Chi-Square Analysis Using R
Analysis With Contingency Table Data
If you are given frequency data in a contingency table, you can create a data matrix to analyze the data. For example, here are the observed frequencies from the examples above.
Transmission Risk |
Disclosed | No Disclosure | Total |
IV Drug Use |
35 (67%) 13 (52%) 29 (58%) |
17 12 21 |
52 25 50 |
Total |
77 (60.6%) | 50 | 127 |
To create the contingency table in R we would create a data object (let's arbitrarily call it "datatable") and then use the matrix function and entering the frequencies in a very specific order as shown below. First we enter the three observed counts in the first column in order and then enter the three observed counts in the the second column. We also have to specify the number of rows and the number of columns.
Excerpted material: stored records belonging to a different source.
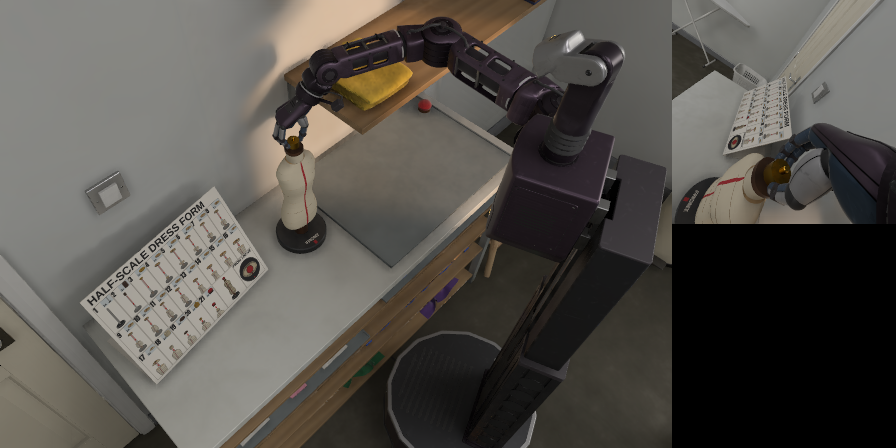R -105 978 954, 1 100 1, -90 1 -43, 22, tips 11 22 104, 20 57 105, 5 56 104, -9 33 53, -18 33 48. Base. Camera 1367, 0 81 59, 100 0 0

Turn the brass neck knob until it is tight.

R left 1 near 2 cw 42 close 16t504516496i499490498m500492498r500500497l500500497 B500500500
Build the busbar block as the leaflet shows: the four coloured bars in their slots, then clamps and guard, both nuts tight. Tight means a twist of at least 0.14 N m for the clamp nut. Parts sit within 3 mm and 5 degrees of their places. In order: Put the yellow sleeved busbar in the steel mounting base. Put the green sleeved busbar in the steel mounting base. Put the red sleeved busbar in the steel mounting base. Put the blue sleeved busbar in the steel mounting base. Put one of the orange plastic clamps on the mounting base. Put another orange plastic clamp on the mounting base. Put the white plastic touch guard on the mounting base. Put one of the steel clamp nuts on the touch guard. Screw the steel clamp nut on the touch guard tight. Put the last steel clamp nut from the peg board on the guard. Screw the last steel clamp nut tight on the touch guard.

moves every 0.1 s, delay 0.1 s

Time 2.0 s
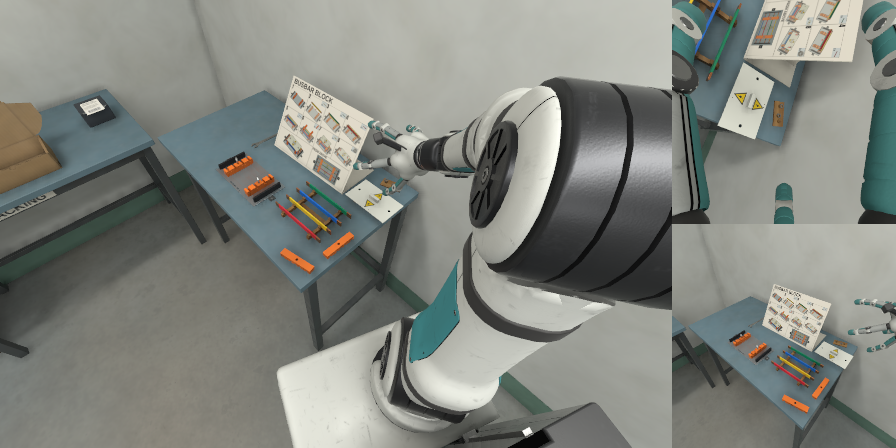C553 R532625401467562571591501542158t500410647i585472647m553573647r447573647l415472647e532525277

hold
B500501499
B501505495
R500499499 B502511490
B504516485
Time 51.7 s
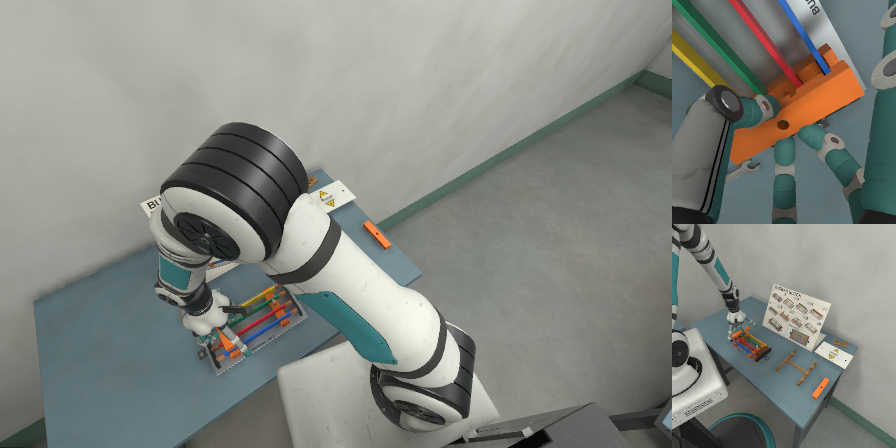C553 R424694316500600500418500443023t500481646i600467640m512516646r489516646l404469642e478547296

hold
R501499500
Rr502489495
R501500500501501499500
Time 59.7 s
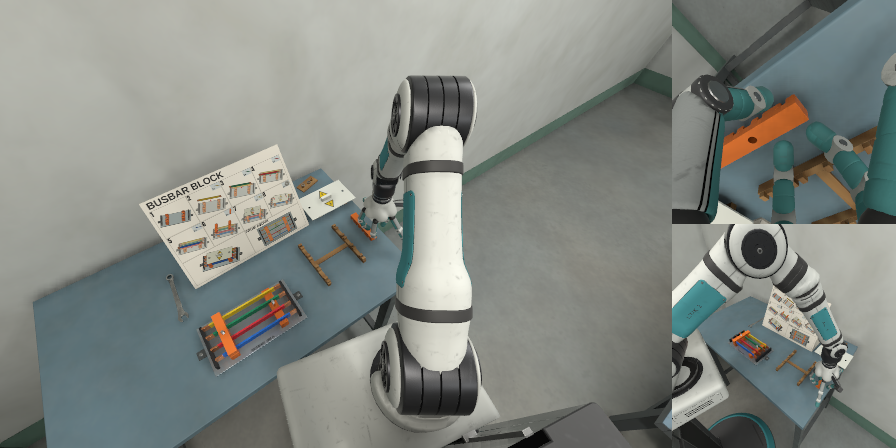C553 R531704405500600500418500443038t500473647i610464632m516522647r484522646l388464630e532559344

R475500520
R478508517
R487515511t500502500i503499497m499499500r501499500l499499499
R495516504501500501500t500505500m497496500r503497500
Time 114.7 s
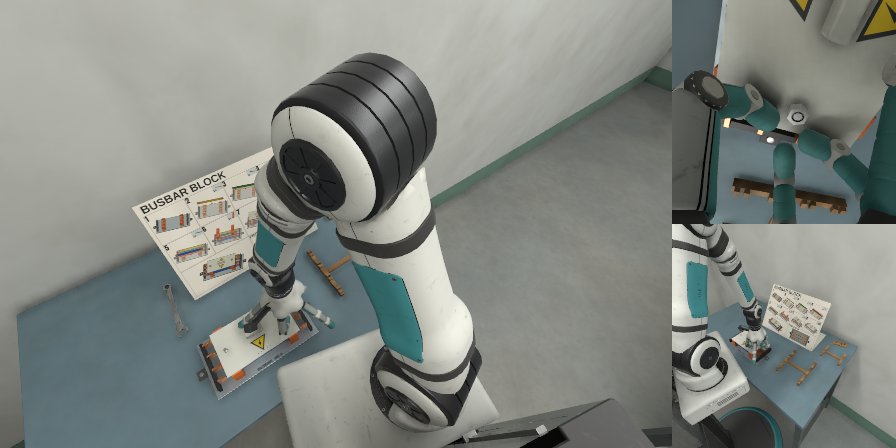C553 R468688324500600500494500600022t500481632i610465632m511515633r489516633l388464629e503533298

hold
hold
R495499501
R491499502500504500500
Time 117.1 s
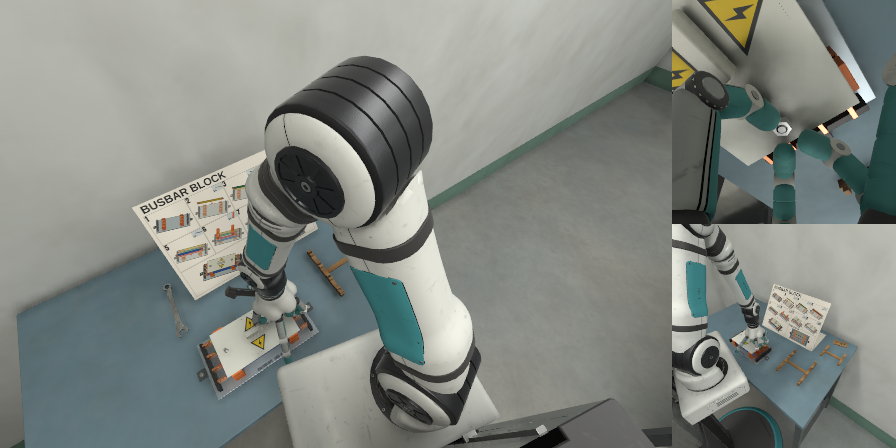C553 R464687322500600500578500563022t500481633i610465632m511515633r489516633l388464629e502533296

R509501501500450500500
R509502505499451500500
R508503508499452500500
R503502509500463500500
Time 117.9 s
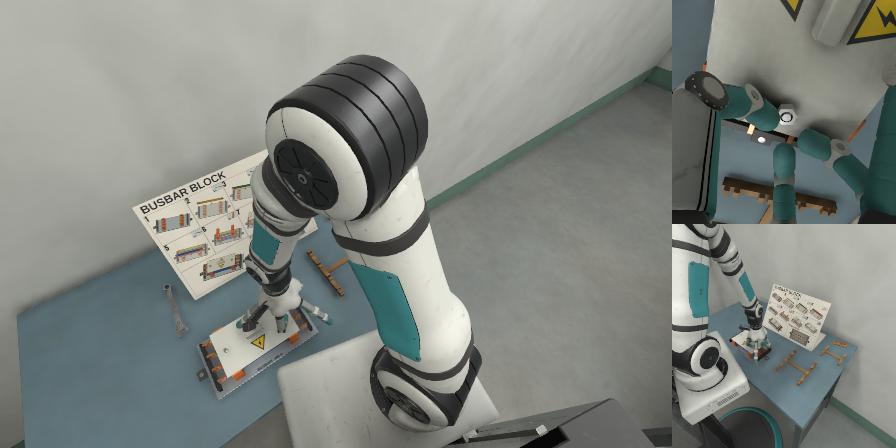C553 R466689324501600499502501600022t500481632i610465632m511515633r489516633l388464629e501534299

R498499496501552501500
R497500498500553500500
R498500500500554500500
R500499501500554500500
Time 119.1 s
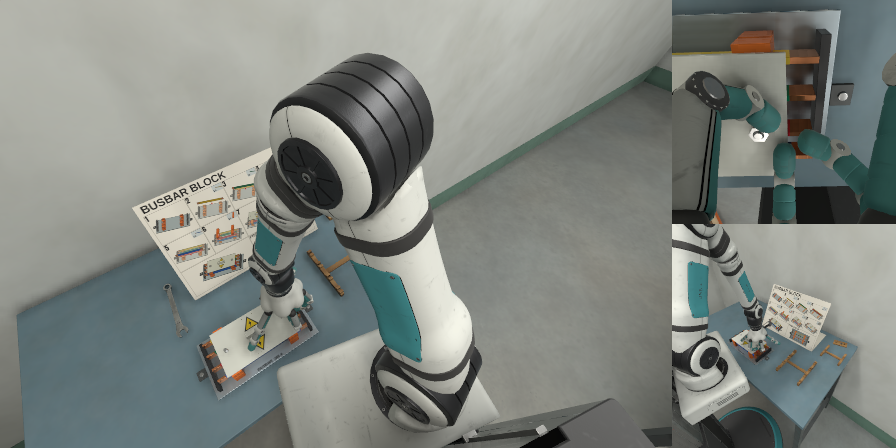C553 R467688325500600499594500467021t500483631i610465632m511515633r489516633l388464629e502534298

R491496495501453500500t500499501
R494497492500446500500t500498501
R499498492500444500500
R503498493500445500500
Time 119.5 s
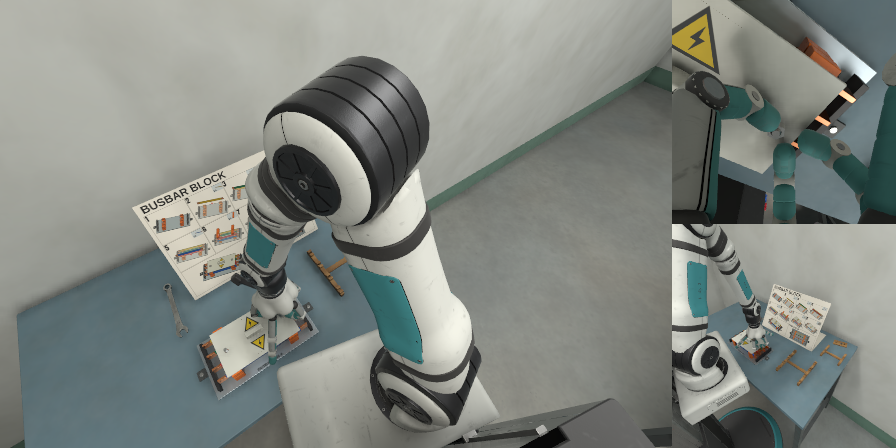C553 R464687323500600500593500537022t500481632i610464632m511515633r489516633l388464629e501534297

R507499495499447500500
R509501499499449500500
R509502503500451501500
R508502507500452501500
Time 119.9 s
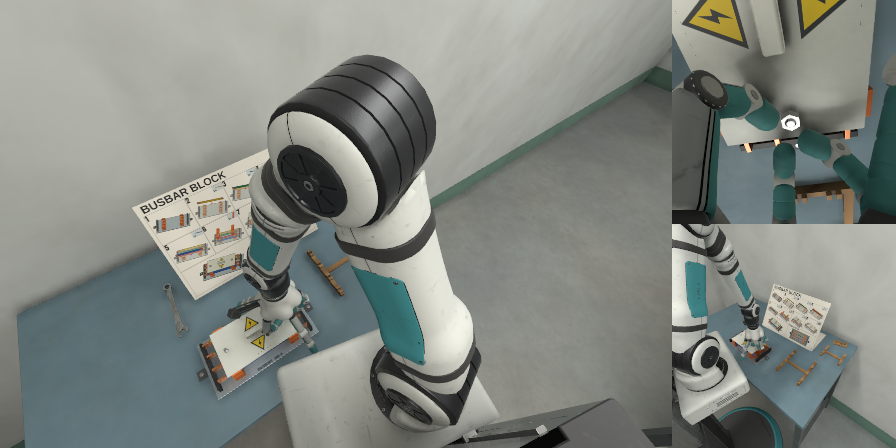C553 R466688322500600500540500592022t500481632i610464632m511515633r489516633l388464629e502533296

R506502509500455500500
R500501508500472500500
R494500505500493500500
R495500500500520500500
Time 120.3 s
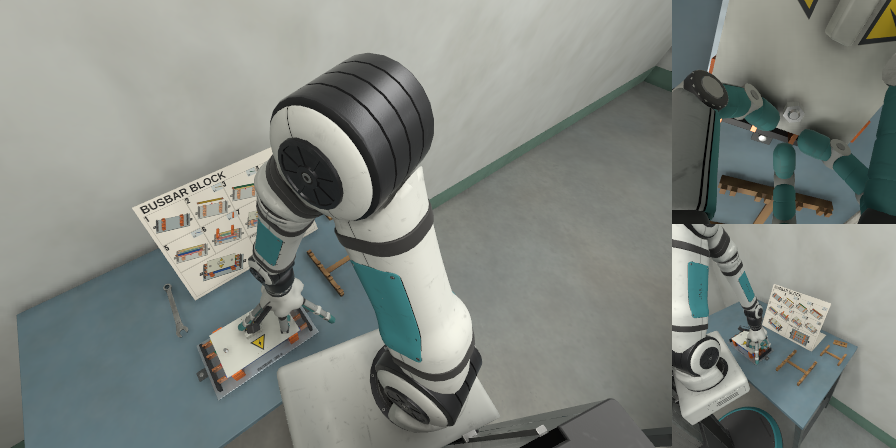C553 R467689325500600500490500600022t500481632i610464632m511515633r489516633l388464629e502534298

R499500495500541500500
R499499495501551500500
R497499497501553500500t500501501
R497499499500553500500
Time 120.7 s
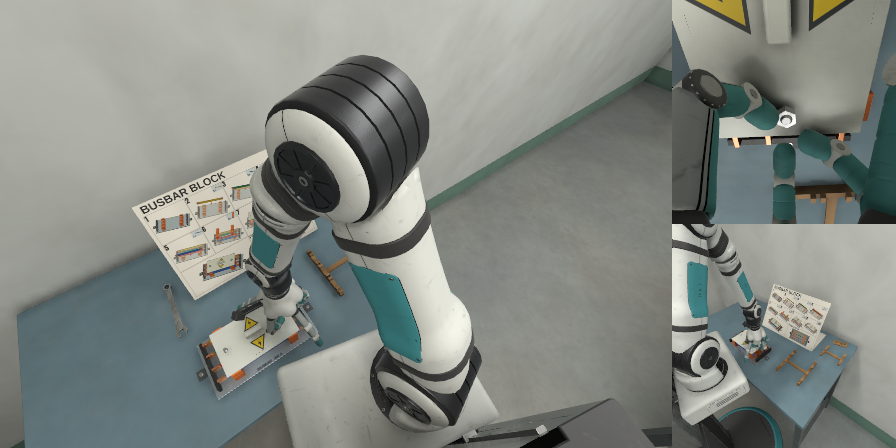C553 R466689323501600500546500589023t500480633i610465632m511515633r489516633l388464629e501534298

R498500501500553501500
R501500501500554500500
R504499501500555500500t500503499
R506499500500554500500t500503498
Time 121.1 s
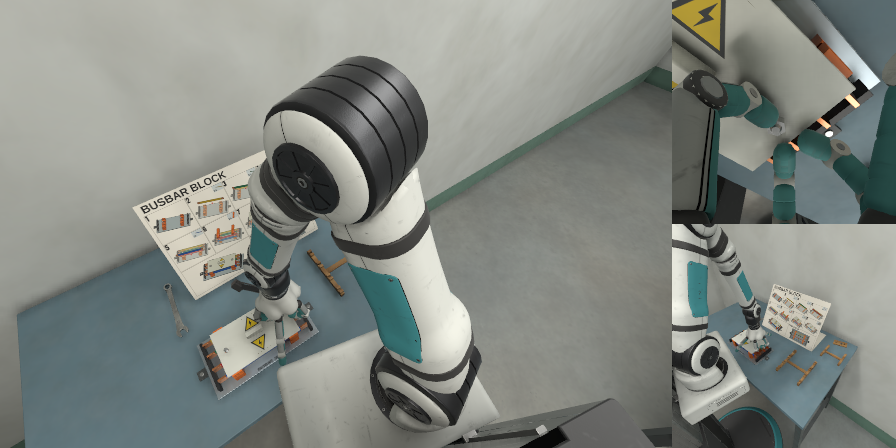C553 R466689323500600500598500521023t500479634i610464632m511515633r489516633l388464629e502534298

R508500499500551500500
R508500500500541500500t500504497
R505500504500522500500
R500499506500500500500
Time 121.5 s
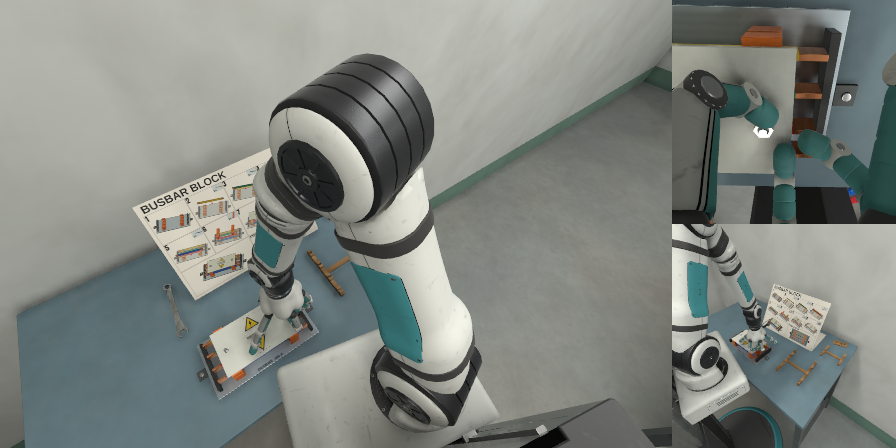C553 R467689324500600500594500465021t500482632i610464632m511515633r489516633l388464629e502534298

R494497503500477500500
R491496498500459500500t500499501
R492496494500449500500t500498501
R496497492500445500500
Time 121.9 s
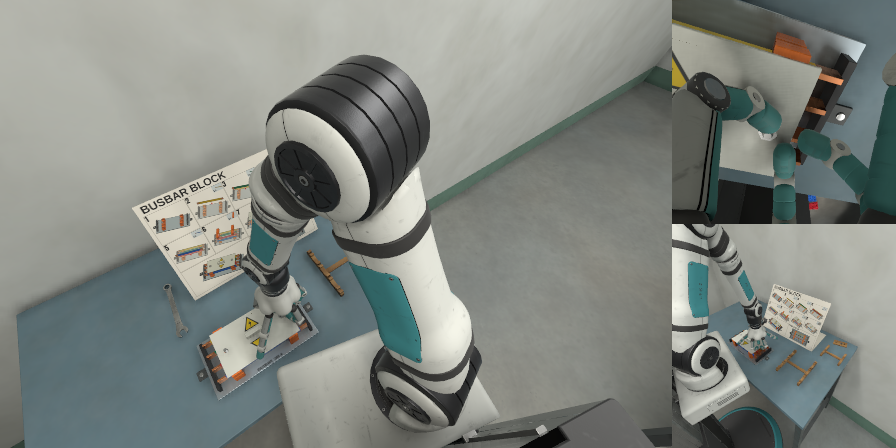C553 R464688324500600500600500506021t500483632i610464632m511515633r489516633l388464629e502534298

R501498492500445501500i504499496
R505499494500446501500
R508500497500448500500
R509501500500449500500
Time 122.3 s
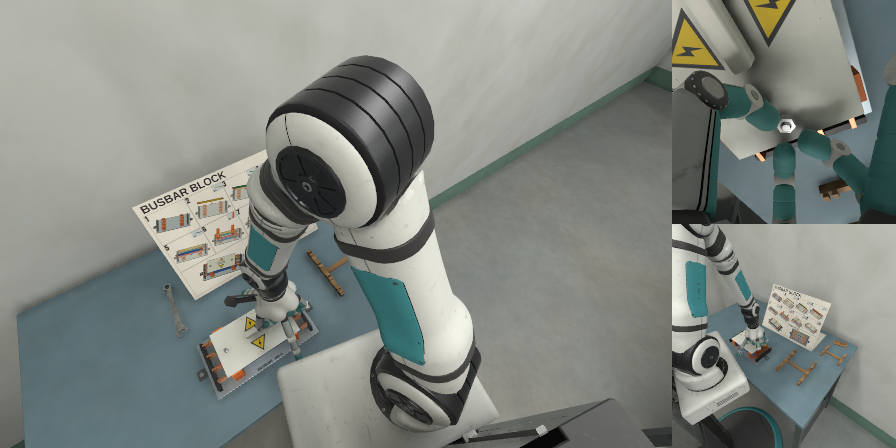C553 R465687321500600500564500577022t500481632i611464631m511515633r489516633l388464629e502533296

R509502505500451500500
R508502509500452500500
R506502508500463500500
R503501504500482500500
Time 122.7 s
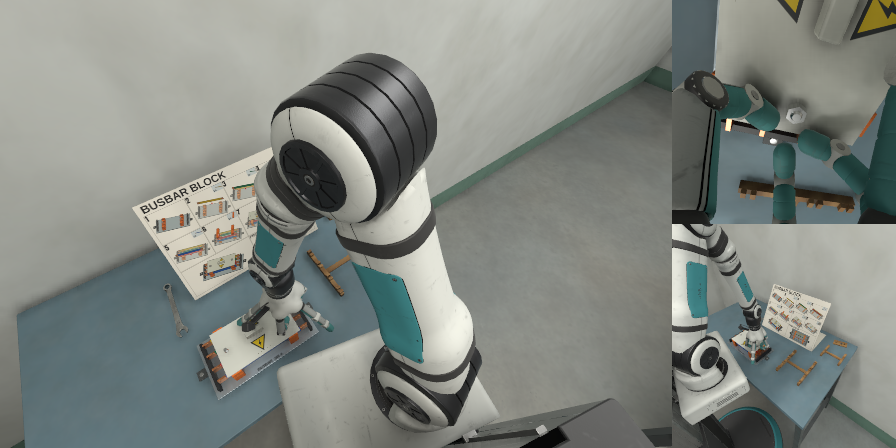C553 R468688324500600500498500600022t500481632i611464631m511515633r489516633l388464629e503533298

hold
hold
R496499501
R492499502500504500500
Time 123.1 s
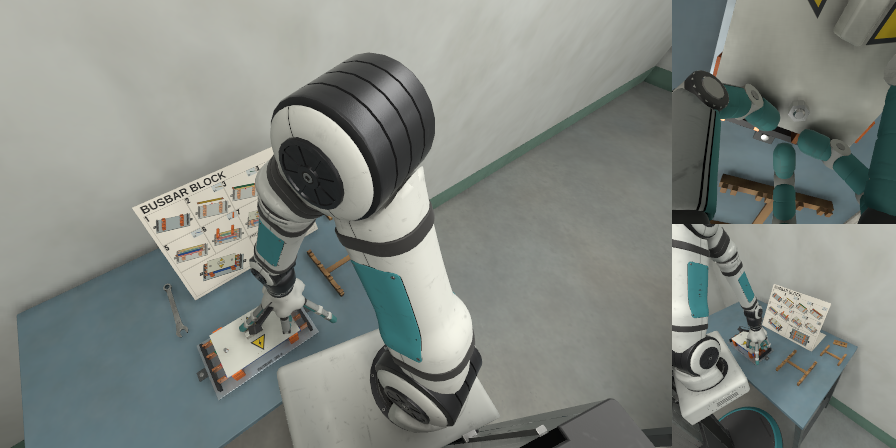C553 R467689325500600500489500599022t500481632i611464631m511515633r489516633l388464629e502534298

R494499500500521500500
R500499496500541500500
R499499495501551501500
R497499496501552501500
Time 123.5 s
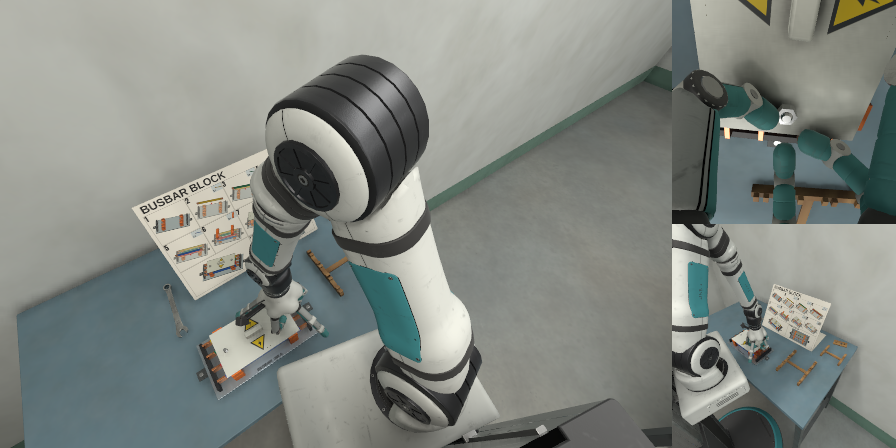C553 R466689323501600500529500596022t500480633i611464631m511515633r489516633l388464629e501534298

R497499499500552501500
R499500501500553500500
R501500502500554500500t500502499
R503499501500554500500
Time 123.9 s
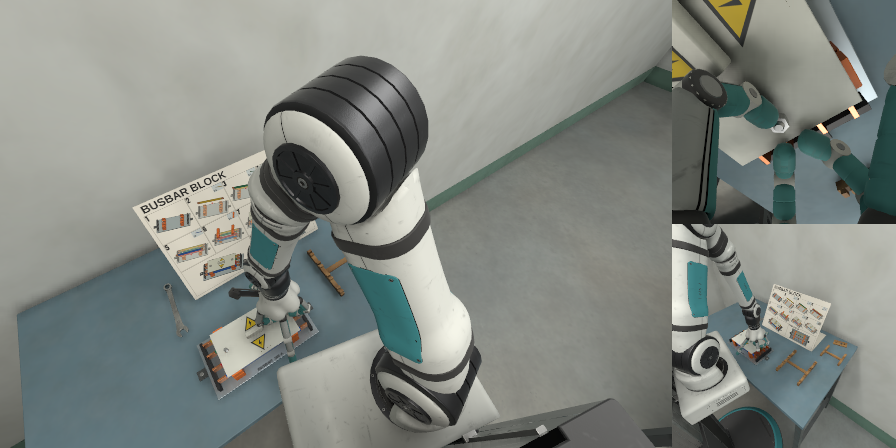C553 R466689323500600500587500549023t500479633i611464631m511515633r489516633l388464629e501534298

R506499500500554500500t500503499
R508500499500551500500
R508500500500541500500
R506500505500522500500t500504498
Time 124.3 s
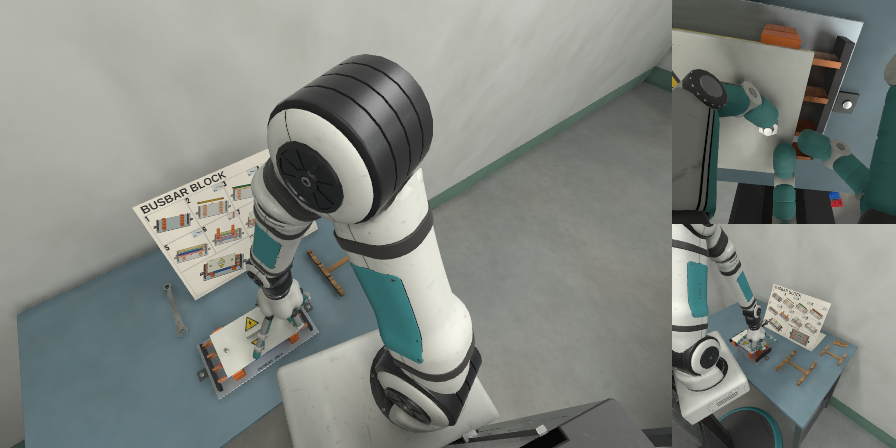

Once we enter the data, we can check the results by simply giving the command "datatable". Lastly, we use the chisq.test function.
> datatable <- matrix(c(35,13,29,17,12,21),nrow=3,ncol=2)
> datatable
[,1] [,2]
[1,] 35 17
[2,] 13 12
[3,] 29 21
> chisq.test(datatable,correct=FALSE)
Output:
Pearson's Chi-squared test
data: datatable
X-squared = 1.8963, df = 2, p-value = 0.3875
Analysis with Raw Data from a Data Set
Alternatively, if you have raw data, you can create a contingency table from the raw data using the "table" function and then use chisq.test as shown in the example below which uses raw data from the Framingham Heart Study to look at the association between hypertension (hypert) and risk of developing coronary heart disease (chd). Note that when R creates the contingency table from raw data, it always lists the lowest alphanumeric category first. In this case the categories of hypertension are 0 (no) first and then 1 (yes). Similarly, the columns of the table list chd=0 first and chd=1 second.
>fram<-FramCHDStudy
>attach(fram)
>table(hypert,chd)
chd
hypert 0 1
0 748 140
1 380 142
> prop.table(table(hypert,chd),1)
chd
hypert 0 1
0 0.8423423 0.1576577
1 0.7279693 0.2720307
> chisq.test(table(hypert,chd),correct=FALSE)
Ouput:
Pearson's Chi-squared test
data: table(hypert, chd)
X-squared = 26.8777, df = 1, p-value = 2.168e-07
The p-value is 2.168 x 10^{-7} or 0.0000002168, a very small p-value, suggesting an extremely low probabily of seeing the observed differences if the null hypothesis were true.
Conclusion:
Hypertensive adults have significantly higher risk of developing coronary heart disease (chd) compared to non-hypertensive adults (27.2% vs. 15.8%, chi-square (1 df) = 26.877, p<0.0001). [Note that when reporting results with such a small p-value, one should simplify things and simply report the difference as p<0.0001. If the p-value had been 0.0002168, we could report that as p<0.001.]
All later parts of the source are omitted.